I contacted AWS Support and here are details:
Problem is caused by the files which have a single record. By default Glue crawler used LazySimpleSerde to classify CSV files. LazySimpleSerde needs at least one newline character to identify a CSV file which is its limitation.
The right path to solve this issue is by considering the use of Grok pattern.
In order to confirm this, I have tested some scenarios at my end, with your data and custom pattern. I have created 3 files name file1.csv with one record, file2.csv with two records and file3.csv with one record. Also, proper Grok pattern should consider new lines as well with $ i.e.

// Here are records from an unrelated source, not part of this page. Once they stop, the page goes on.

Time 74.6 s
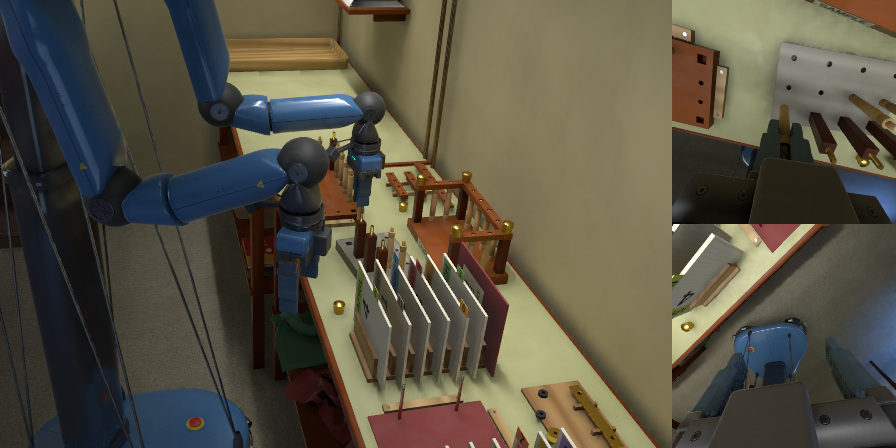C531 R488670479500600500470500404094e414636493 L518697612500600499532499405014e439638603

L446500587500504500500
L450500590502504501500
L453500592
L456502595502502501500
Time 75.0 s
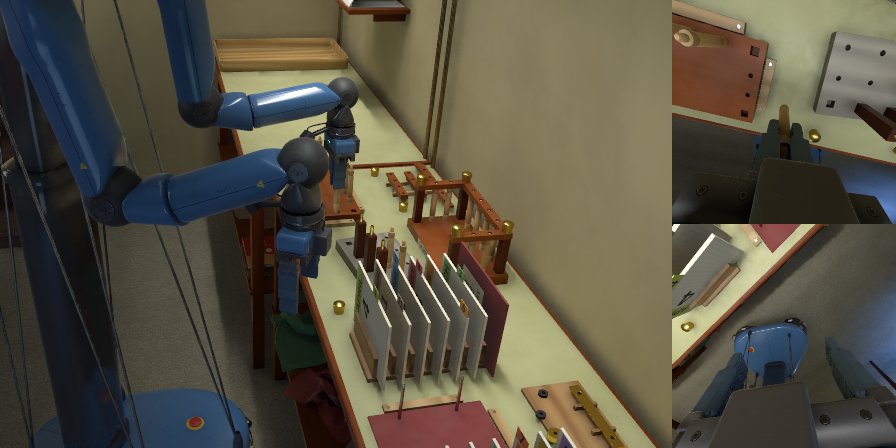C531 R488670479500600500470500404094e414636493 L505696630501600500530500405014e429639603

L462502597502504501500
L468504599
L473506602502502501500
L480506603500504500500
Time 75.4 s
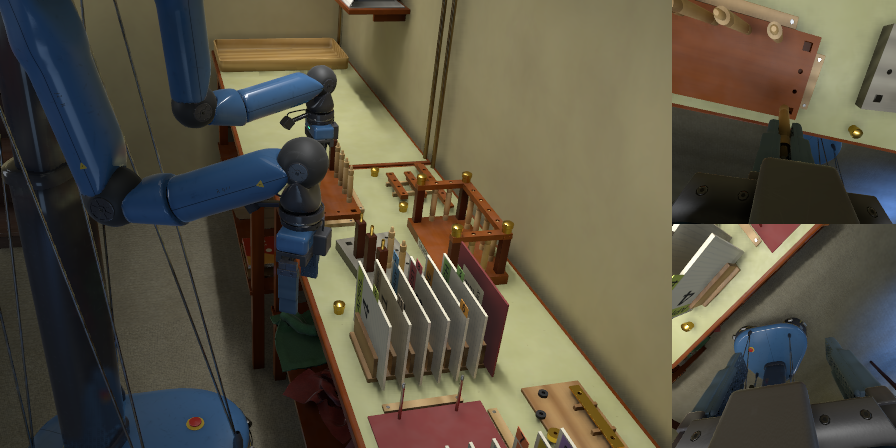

%{QUOTEDSTRING:rid:string},%{NUMBER:ts:long}$
- I ran the crawler without any custom pattern on all the files and it created multiple tables.
- I edited the crawler and added the custom pattern and re-ran the same crawler but it still created multiple tables.

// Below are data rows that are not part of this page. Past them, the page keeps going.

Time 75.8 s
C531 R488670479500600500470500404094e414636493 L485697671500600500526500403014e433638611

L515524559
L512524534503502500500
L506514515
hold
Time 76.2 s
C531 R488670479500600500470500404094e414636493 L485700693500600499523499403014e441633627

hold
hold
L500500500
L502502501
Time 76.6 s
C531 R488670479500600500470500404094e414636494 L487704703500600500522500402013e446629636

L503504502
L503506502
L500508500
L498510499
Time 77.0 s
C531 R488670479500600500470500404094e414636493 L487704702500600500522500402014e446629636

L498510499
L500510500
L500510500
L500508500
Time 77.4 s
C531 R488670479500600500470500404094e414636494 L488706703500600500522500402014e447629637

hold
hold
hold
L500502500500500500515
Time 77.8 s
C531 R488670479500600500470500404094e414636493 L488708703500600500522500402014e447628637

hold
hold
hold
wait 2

- I created a new crawler with Grok pattern and ran it on file1 and file2, it only created one table with proper columns.

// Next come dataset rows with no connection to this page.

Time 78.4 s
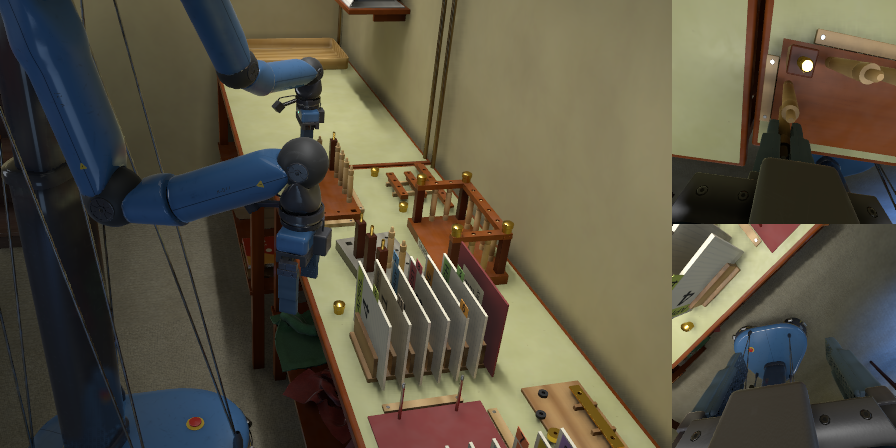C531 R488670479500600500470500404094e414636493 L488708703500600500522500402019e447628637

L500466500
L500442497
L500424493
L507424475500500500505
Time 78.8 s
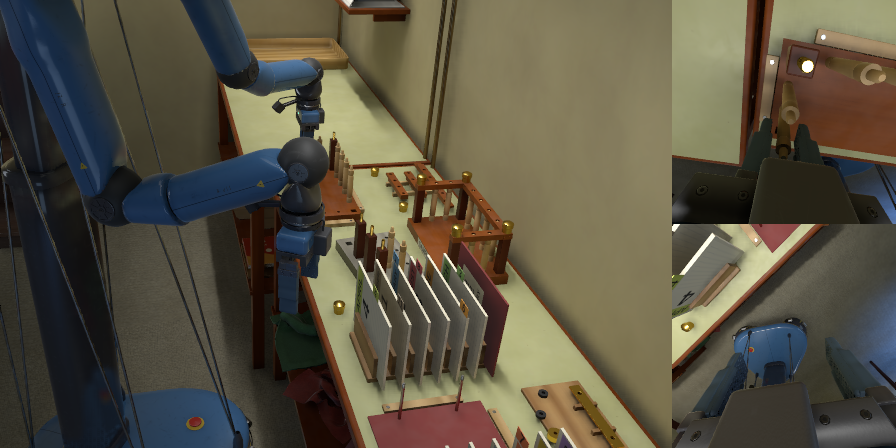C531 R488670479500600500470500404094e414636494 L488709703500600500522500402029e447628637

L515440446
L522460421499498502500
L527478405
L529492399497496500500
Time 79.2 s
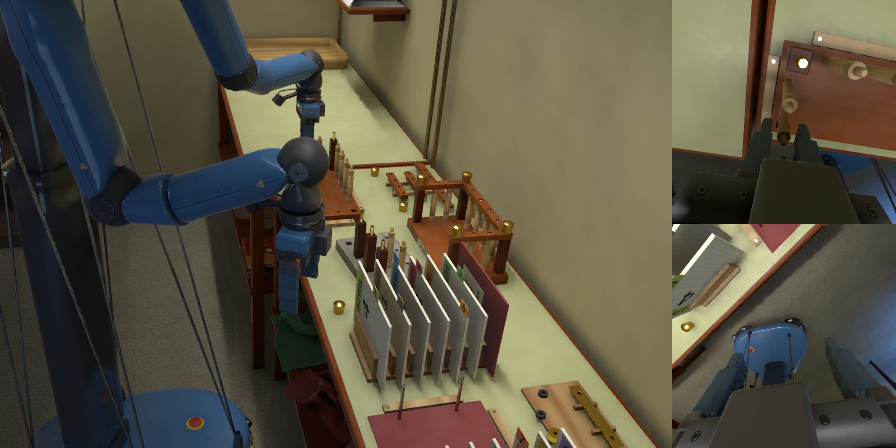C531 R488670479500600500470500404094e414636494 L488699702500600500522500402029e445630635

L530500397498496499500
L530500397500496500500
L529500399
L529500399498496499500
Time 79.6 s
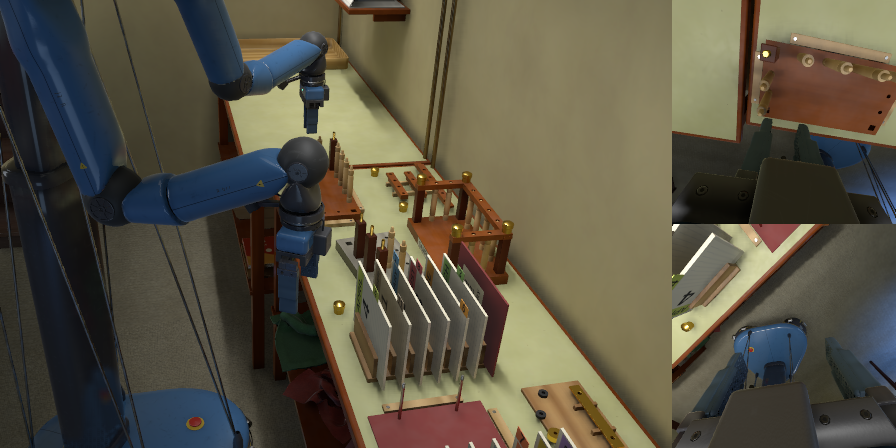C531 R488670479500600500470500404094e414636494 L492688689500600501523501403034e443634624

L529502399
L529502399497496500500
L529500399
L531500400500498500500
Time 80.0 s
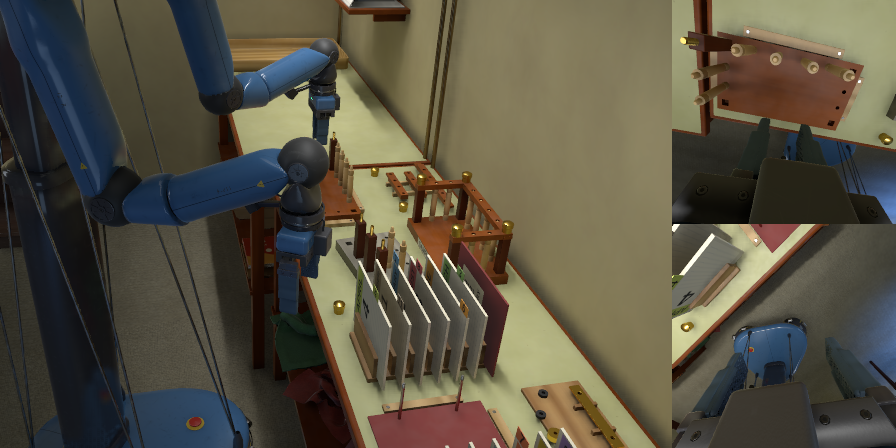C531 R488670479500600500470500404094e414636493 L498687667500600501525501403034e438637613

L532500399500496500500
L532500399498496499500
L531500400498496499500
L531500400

- I added file3 and ran the crawler again it only updated the same table and no new tables got created.
- I have tested the scenario 3 and 4 using partitions in S3(as you might have partitioned data) and still got one table.
As per my observations, it seems that the problem might be due to the crawler caching the older classification details. So I'd request you to create a new crawler and point it to a new database in the catalog.